Omicron will test Beijing Winter Games bubble: organisers


FE Team | Published: January 03, 2022 18:46:47 | Updated: January 05, 2022 21:34:58


The Olympic flame is transferred from a torch to a cauldron at the ceremony to welcome the flame for the Beijing 2022 Winter Olympics in Beijing on October 20 last year -Reuters file photo

China's meticulous plans to prevent an Olympics-seeded COVID-19 outbreak by sealing all participants inside a "closed-loop" for the upcoming Winter Games will be tested by the emergence of the highly infectious omicron variant.

The country has reported only a handful of omicron cases and has largely succeeded in containing COVID-19 since it first emerged in the central city of Wuhan two years ago, thanks to a zero-tolerance policy that includes rigorous contact tracing, strictly targeted lockdowns, and travel curbs that have drastically cut international arrivals, reports Reuters.

But more than 2,000 international athletes are set to come to China for the Games that start Feb 4, plus 25,000 other "stakeholders", a large number from overseas. Organisers did not say how many of those people would be in the closed-loop.

Organisers believe their measures "can ensure the Winter Olympic Games and the Winter Paralympic Games can be held safely and on schedule," Yan Jiarong, a spokesperson for the organising committee, told a news conference last Thursday.

Restrictions at Games venues in Beijing and Zhangjiakou in neighbouring Hebei province will be much tighter than those during last summer's Tokyo Olympics.

Core to the planning is the rigidly-enforced closed loop that physically separates Games-related personnel from the local population, with overseas participants flying directly into and out of the bubble, which includes dedicated transport.

In Tokyo, which took place when delta was surging globally, a bubble was strictly enforced, although local residents such as journalists and volunteers were able to enter and exit at will and some overseas visitors could leave it after being in the country for 14 days and repeatedly testing negative.

But omicron, which appears to be much more transmissible than earlier variants, is now driving global COVID-19 infections to record highs and disrupting the sporting calendar.

North America's National Hockey League, which has postponed 90 games, announced that it will not send its players to the Olympic ice hockey tournament due to COVID-19-induced scheduling problems. The CEO of the Canadian Olympic Committee told a broadcaster on Friday that he is increasingly concerned whether the Games can go ahead as planned. read more

"It is what I sometimes call a sprinter. It is extremely infectious and it is fast," Irene Petersen, a professor of epidemiology at University College London, said of omicron.

She said the UN climate conference in Glasgow this autumn showed a large-scale international event could keep transmissions to a minimum through lots of testing.

"But that was in the Delta era ... we haven't seen anything like the omicron," she said.

FEW CASES AT TEST EVENTS

Games organisers say that test events held earlier this year involving some 2,000 overseas participants had shown Beijing's COVID-19 measures to be effective. Beijing reported only a handful of cases among athletes during test events.

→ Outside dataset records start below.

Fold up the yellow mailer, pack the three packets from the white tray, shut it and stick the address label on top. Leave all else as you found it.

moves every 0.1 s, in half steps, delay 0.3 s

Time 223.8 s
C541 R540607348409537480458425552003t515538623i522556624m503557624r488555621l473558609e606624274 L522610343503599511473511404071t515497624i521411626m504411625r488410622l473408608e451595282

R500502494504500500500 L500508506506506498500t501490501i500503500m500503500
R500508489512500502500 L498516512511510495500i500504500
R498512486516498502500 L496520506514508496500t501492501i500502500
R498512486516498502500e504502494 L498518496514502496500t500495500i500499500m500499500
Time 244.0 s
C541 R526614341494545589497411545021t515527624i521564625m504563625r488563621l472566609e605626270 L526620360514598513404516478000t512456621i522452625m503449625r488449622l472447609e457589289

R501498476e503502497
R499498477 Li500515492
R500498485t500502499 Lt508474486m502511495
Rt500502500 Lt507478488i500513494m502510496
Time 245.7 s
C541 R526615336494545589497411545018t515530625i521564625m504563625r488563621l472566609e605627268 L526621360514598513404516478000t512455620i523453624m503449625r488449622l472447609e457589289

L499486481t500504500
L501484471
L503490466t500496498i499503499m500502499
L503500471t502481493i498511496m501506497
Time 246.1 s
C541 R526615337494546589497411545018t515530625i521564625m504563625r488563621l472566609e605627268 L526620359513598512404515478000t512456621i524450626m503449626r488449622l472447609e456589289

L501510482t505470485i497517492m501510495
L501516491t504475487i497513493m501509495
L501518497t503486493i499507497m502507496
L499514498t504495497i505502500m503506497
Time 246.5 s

"The system is developed so that the chances of the Chinese people being exposed to the virus is minimised," said Yanzhong Huang, senior fellow for global health at the Council on Foreign Relations, a US think tank.

Still, the risk will increase with the Olympics, he said, "not just because the Chinese people are largely quite vulnerable to these outbreaks because most people have not been exposed to the virus, but also because the Chinese vaccine has proved not very effective in preventing new infections".

About 85 per cent of the Chinese population have been vaccinated, mostly with Chinese shots manufactured by Sinopharm and Sinovac. All of the 20,000 or so Chinese volunteers and others who will enter the Olympic closed loop have been vaccinated. Efficacy readings in clinical trials for the Chinese shots ranged between 50 per cent and 83.5 per cent against symptomatic disease, below the 90pc-plus figures for shots from Pfizer and Moderna.

Recent studies appear to show antibody responses from vaccines to be weaker against omicron than earlier strains, but it remains unclear how the variant would affect their overall effectiveness.

BUBBLES AND TESTS

As in Tokyo, no international spectators will be allowed at the Beijing Winter Games, and local attendance at event sites is likely to be curtailed.

Olympic participants must consistently test negative before being allowed to board specially arranged flights to Beijing. On arrival, participants must be vaccinated or face three weeks of quarantine. Everyone will be tested daily.

However, such tests cannot be relied on to detect cases during the virus' incubation period, and organisers have acknowledged that they expect a "certain number" of COVID-19 cases given a large number of international arrivals.

"If you're going to use tests to exclude people who are infectious you will have to test them on their doorstep," said Petersen of University College London.

Michael Baker, professor of public health at the University of Otago in Wellington, said the combination of travel from multiple countries and the concentration of athletes and staff poses difficulties exacerbated by the higher transmissibility and shorter incubation of Delta and omicron.

"Consequently, it will be difficult to contain outbreaks that occur during the Olympics, with the risk of transmission between Games participants and also into the wider community.”